The Tree Of Life Web Project database contains 94,300 nodes in a >200mb hierarchical XML file. Each node contains several data including its taxonomic name, how many child nodes it has, and whether it is extinct or not. There are other flags that might be worth exploring further, such as a measure of confidence of its placement on the tree. The data is freely available under an Attribution Creative Commons License. More information about the Tree Of Life Web Project, specifically details of its database, can be found here:
http://tolweb.org/tree/home.pages/downloadtree.html
To parse the XML file, I wrote a pre-order tree traversal algorithm that loops through each node, looking for child and sibling nodes until it finishes.

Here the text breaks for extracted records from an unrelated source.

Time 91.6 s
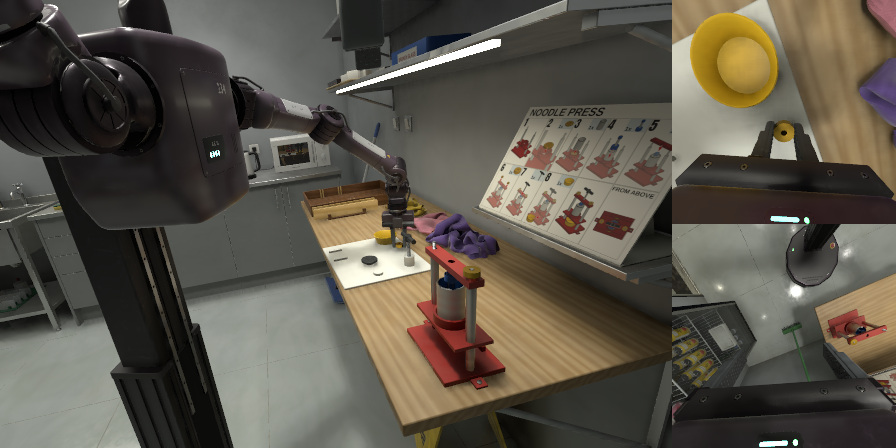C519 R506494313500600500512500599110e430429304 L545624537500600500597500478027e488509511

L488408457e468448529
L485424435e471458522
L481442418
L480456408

In pseudocode, the query looks something like this, where the function readNode calls itself if child nodes exist:
void readNode( parent_XML_node[ ] ) {
int number_of_children = parent_XML_node.length;
for ( int i = 0; i < number_of_children; i++ ) {
[[ perform maths here to figure out position of next branch and check if it's extinct ]]
XML children [ ] = getChildren(parent_XML_node[i]);
if ( children.length > 0) readNode(children[ ]);
}
}
As I continued to develop the project, the program became increasingly complex. The following is a summary of my road to completion.
During traversal of the XML object, an array of Branch objects is created. Each Branch object has knowledge of its worldspace position, grow direction, number of children, taxonomic name, and its parent branch. The angle, and thus vertex position, of the next branch is determined stochastically by the number of children it has, how deep in the tree it resides, and some degree of randomness.
With this information, I then loop through the Branch array to construct a 3d mesh for visualization. To visualize the entire tree of all species (not just extinct ones), I simply look at each Branch and save a vertex at its position in a vertex buffer object. Since this mesh is not closed, I decided to render it using OpenGL's "LINES" method which requires two unique vertices to describe a line. There are 188600 vertices in the tree of life.
A smaller test case was used in many of these early images. The node for Harpalinae, a type of beetle, was used which contains about 1200 children in total.
The first successful branching structure.
An early interactive version where controls were made to adjust trigonomic values relating to how the tree takes shape over generations. Color was initially used to aid in understanding the algorithm. Here, red is used to highlight the end points of branches.
To achieve my primary visualization of extinct species, I start at Branch objects that are flagged as extinct, working my way backwards to the base of the tree. Here, an array of vertex buffer objects is created, each one representing a single species. Curve vertices are used instead of a standard vertex. This allows for the rendering of Catmull-Rom splines which have a pleasing aesthetic. To aid in the visualization I added another stochastic process when placing the curve vertices which offsets their position the closer to the root they get.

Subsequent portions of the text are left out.